Visual Studio 2012 might not look as good as Visual Studio 2010 (even though it might be just a matter of taste and acclimatization), however, it comes with some really advanced features. One of those features is the new C++ compiler, which is not only C++11 standard conform, but also does some really important steps for you.

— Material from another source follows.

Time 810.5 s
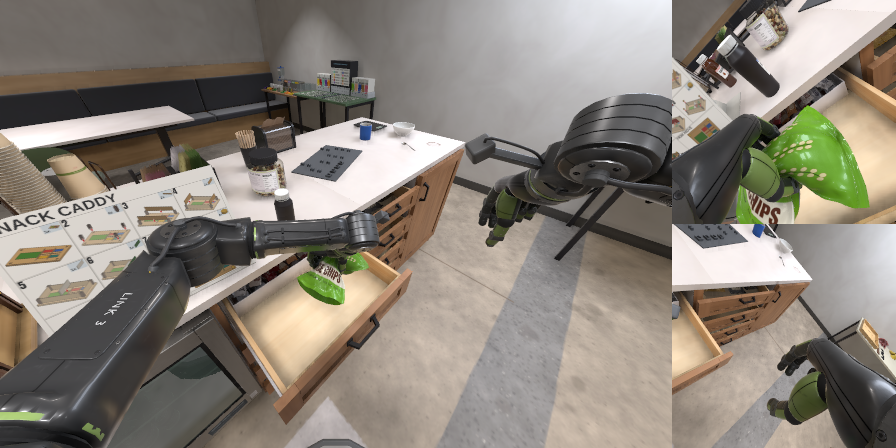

A long time ago I found out that the Intel compiler is the only one that should be used if one cares about performance (on Intel machines and also in general). The Microsoft compiler was certainly more advanced in areas like optimizing algorithms and avoiding memory leaks, but could not match the speed for elementary operations. This issue is now gone with the newly introduced auto-vectorization. This feature makes use of MMX, SSE and other more advanced CPU abilities, which are standardized and result in great performance benefits. If we wanted to use these posibilities before, we either had to use a really advanced compiler (like the one from Intel) or make use of compiler intrinsics.
Those compiler intrinsics work like inline-functions, however, the main difference is that intrinsics can be optimized by the compiler (the compiler decides what to do with the statement and how to resolve the commands), while inline-functions cannot.
The code that has been used for this benchmark can be downloaded. It calls a sub-routine three times with such sizes that they should fit into (lowest level) L1, L2 and RAM. The function executes some elementary operations with a growing number of operators. After each operation is finished the same one is executed with compiler intrinsics.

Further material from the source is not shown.